Just to correct a common misunderstanding about why the State Pension is deemed a "benefit" and not a "true" pension ...
If you pay into a pension fund, whether that is at work or a private pension, that fund is invested on your behalf and the "pot" grows. When you draw your pension you draw from that pot. ....the bigger the pot the more you get.... quite a simple concept.
The State Pension does NOT work that way .. there is no "pot" of invested money .. all your National Insurance and Income Tax contributions over the years have all been spent .. every year .. especially as successive governments have run a budget deficit.

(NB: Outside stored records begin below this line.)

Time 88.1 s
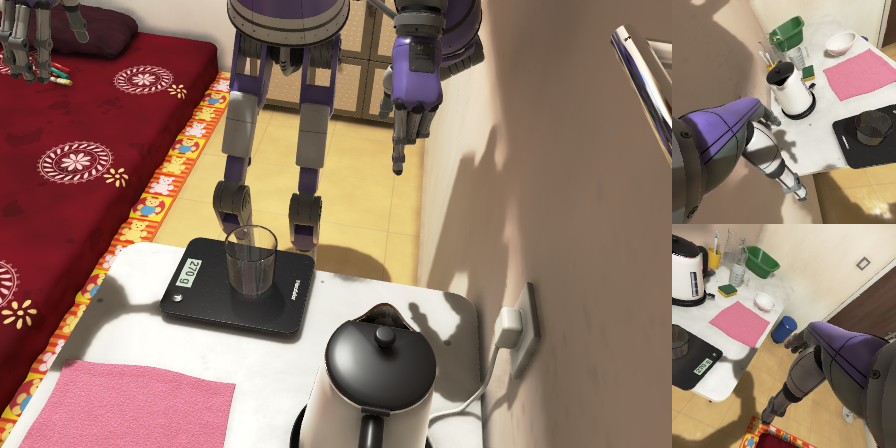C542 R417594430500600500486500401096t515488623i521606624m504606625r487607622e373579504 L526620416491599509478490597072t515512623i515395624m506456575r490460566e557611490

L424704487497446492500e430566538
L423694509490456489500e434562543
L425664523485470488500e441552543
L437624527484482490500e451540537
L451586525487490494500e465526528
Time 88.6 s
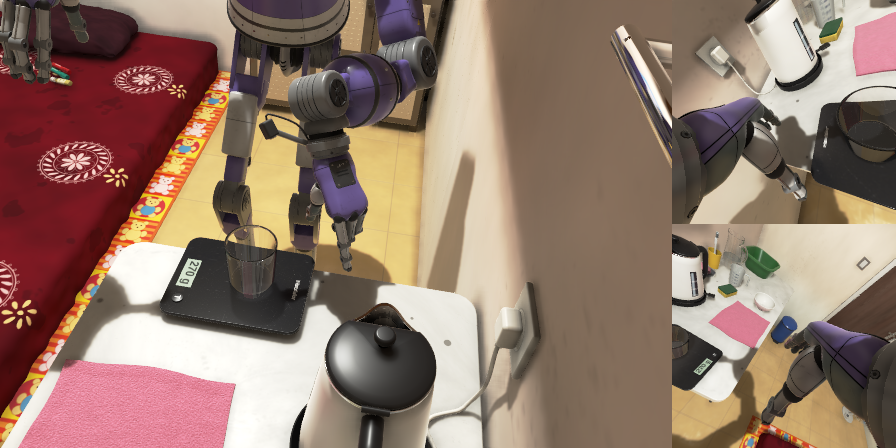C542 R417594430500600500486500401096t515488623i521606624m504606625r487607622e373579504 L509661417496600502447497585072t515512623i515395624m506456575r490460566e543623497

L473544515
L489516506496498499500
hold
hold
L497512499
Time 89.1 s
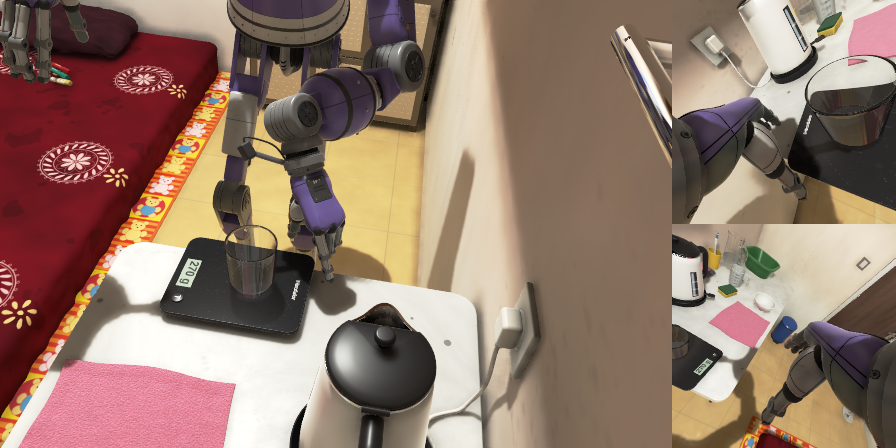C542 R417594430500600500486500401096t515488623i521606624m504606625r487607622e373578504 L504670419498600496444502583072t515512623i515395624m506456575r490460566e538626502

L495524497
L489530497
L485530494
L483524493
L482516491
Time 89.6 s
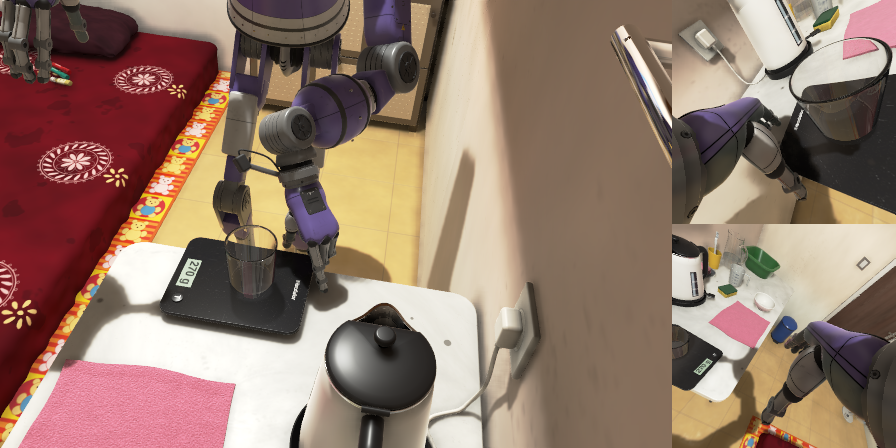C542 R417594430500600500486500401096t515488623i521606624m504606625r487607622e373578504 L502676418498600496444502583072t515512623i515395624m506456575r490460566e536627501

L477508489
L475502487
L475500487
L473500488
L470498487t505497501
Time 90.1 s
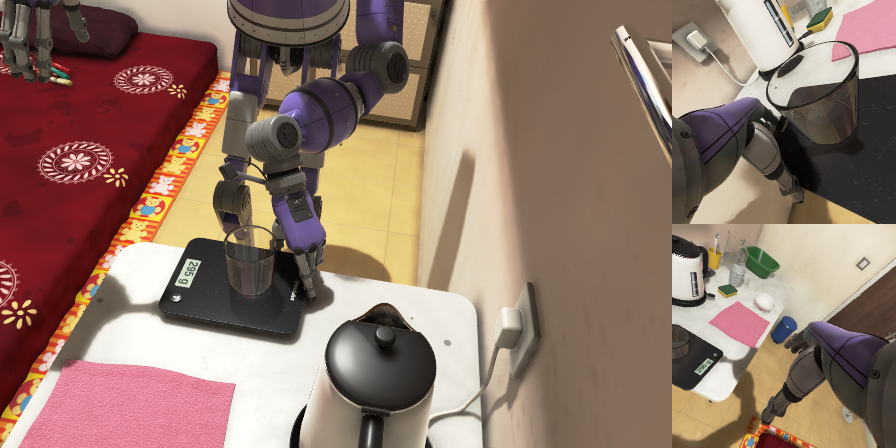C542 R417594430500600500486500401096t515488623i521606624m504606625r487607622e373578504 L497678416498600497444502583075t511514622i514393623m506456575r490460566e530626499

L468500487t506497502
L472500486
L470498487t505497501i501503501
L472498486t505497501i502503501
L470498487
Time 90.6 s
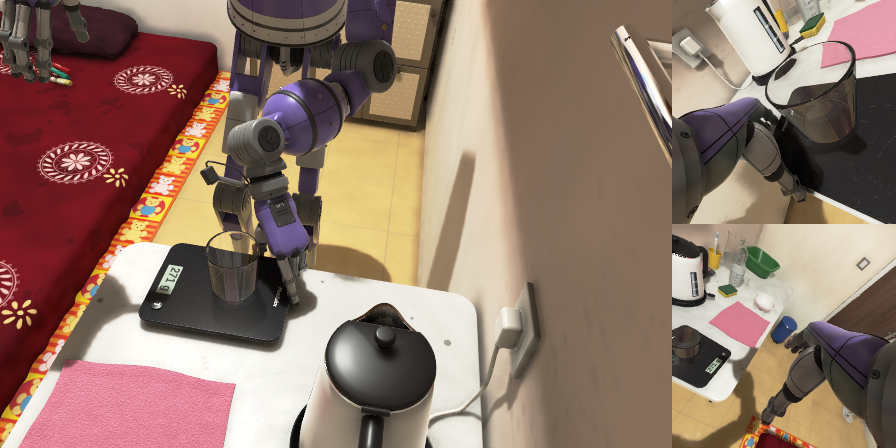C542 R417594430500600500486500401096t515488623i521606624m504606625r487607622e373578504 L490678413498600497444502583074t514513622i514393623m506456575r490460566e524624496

All State Pension payments/social security costs/pension credits etc etc .. in fact EVERY SINGLE PENNY THE GOVERNMENT SPENDS comes from this years taxes and borrowings.
Thus the size of the State Pension and any increases are not linked to the size or profitability of the non-existent pot .. but are decreed by Government, and paid for by present taxpayers, so it cannot, correctly, be called a pension. It is paid to pensioners because they "benefit" from the fact that the present day work force are paying taxes, without them there would be no government income, and that is half the problem .. with more and more elderly folk claiming the state pension, there are simply not enough folk in work to cover the cost. It was once quoted (way back in 1983 when I did my Commerce course) that it then took 9 workers to pay for 1 pensioner ... I've no idea what the required ratio is now.